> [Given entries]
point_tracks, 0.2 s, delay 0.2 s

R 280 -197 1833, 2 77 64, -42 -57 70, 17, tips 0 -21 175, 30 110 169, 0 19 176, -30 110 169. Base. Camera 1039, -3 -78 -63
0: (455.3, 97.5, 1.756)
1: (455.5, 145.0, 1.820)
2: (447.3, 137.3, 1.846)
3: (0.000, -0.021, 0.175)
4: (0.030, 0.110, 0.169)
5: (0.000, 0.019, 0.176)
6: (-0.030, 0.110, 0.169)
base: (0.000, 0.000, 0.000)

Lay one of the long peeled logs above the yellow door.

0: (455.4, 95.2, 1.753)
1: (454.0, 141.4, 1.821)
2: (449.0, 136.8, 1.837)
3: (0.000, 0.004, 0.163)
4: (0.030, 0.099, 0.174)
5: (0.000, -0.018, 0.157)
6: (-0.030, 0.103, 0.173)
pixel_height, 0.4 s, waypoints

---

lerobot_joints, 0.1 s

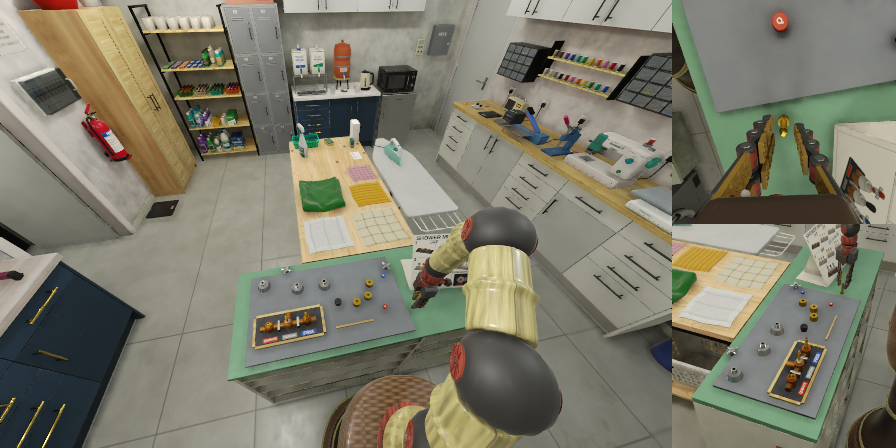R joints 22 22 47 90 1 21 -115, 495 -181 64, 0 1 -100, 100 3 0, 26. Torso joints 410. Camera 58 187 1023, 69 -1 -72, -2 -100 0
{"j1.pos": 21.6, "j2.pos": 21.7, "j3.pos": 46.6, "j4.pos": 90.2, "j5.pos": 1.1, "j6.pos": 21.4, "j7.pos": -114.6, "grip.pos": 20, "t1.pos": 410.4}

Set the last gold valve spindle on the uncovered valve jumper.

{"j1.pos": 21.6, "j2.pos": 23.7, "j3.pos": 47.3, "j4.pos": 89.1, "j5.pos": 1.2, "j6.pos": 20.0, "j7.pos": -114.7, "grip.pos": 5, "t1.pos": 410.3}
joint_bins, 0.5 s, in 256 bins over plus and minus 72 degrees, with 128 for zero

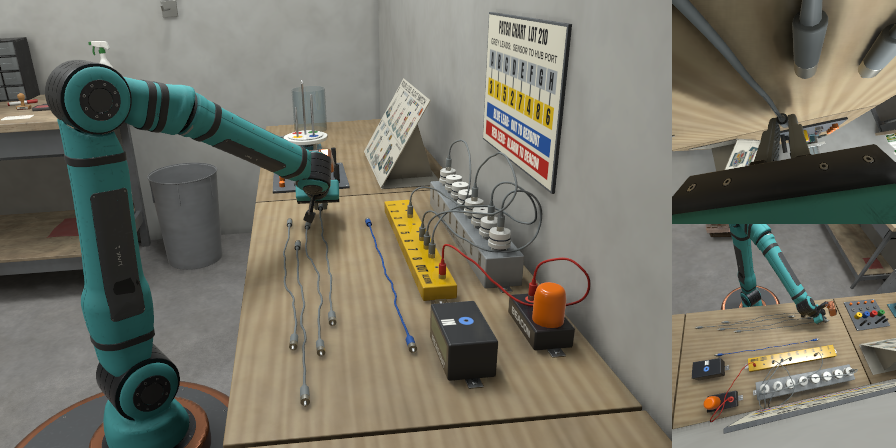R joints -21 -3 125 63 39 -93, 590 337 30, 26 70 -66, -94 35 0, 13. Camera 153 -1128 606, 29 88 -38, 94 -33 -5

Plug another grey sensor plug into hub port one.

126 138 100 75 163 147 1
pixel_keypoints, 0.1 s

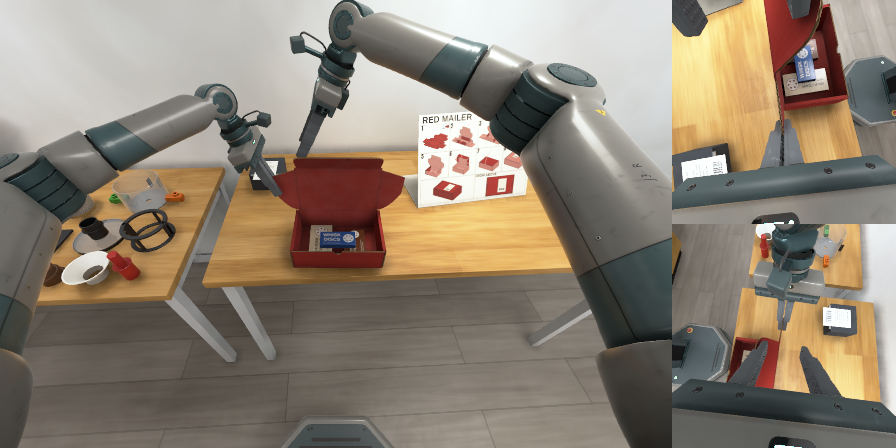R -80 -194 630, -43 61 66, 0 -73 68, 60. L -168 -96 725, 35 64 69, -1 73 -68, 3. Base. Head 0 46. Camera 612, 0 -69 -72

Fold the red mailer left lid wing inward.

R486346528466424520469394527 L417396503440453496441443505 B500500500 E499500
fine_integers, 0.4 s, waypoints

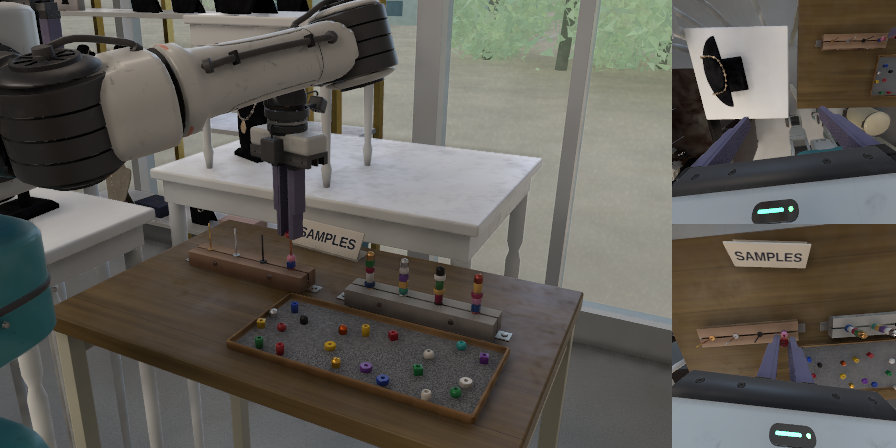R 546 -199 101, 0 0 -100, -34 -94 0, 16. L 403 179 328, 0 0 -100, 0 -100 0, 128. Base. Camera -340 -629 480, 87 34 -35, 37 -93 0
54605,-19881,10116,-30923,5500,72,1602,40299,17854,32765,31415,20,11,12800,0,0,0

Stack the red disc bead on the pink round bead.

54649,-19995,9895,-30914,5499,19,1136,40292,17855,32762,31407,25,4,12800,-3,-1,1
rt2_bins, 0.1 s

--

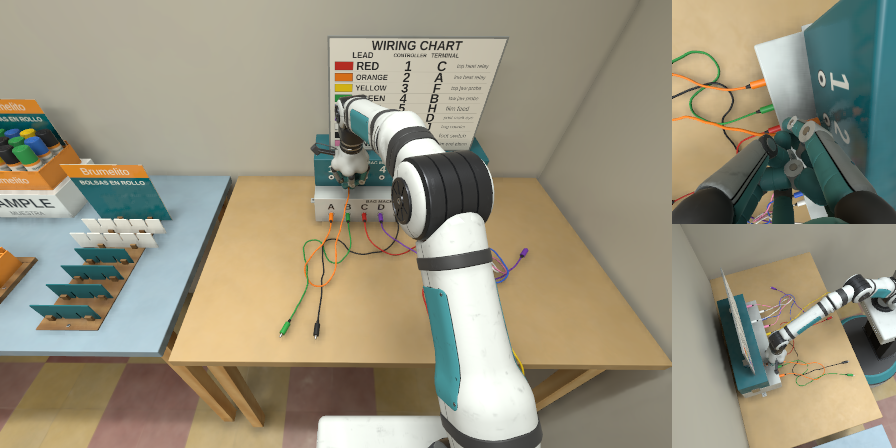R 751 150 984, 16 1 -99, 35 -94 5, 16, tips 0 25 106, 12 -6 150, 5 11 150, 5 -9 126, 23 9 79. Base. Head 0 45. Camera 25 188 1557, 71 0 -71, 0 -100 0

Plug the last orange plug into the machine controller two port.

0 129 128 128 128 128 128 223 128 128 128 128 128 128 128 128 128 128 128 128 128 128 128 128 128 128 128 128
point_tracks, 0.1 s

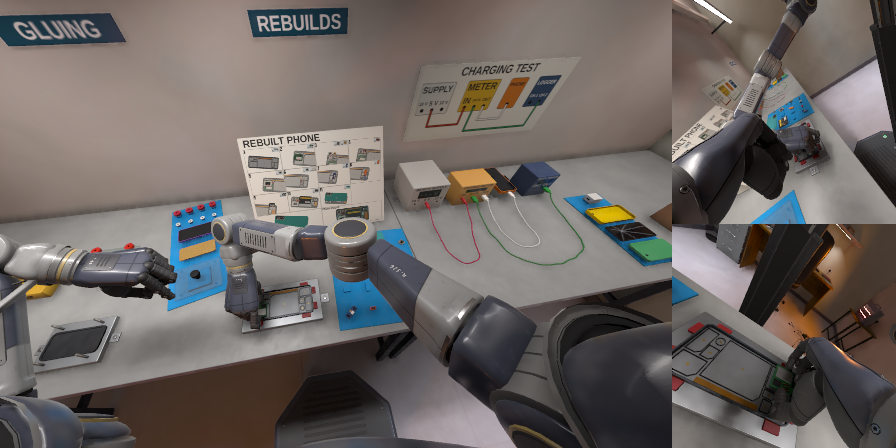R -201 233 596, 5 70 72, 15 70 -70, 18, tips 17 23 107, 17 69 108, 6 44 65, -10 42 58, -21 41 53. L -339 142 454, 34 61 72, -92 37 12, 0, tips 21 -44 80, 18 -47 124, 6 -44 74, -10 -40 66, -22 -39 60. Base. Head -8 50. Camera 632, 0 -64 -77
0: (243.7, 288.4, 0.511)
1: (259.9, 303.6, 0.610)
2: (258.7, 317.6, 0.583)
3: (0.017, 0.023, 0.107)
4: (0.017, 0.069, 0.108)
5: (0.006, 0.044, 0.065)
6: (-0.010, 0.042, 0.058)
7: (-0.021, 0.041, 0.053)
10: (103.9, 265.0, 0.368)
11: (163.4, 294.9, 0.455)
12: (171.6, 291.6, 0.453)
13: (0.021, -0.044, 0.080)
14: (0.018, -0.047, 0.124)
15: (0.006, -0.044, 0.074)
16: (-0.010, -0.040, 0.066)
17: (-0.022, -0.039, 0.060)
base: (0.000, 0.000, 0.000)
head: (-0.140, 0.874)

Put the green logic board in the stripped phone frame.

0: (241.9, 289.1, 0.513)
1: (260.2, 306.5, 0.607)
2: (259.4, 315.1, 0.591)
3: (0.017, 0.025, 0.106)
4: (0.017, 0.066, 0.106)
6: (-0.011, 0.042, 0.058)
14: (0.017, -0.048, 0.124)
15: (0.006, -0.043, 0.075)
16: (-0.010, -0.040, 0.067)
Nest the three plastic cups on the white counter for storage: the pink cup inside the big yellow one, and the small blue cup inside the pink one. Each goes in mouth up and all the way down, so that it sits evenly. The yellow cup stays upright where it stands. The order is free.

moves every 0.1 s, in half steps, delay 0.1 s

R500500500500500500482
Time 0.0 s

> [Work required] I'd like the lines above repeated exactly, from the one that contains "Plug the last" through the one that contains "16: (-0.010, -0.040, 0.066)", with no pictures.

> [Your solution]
Plug the last orange plug into the machine controller two port.

0 129 128 128 128 128 128 223 128 128 128 128 128 128 128 128 128 128 128 128 128 128 128 128 128 128 128 128
point_tracks, 0.1 s

R -201 233 596, 5 70 72, 15 70 -70, 18, tips 17 23 107, 17 69 108, 6 44 65, -10 42 58, -21 41 53. L -339 142 454, 34 61 72, -92 37 12, 0, tips 21 -44 80, 18 -47 124, 6 -44 74, -10 -40 66, -22 -39 60. Base. Head -8 50. Camera 632, 0 -64 -77
0: (243.7, 288.4, 0.511)
1: (259.9, 303.6, 0.610)
2: (258.7, 317.6, 0.583)
3: (0.017, 0.023, 0.107)
4: (0.017, 0.069, 0.108)
5: (0.006, 0.044, 0.065)
6: (-0.010, 0.042, 0.058)
7: (-0.021, 0.041, 0.053)
10: (103.9, 265.0, 0.368)
11: (163.4, 294.9, 0.455)
12: (171.6, 291.6, 0.453)
13: (0.021, -0.044, 0.080)
14: (0.018, -0.047, 0.124)
15: (0.006, -0.044, 0.074)
16: (-0.010, -0.040, 0.066)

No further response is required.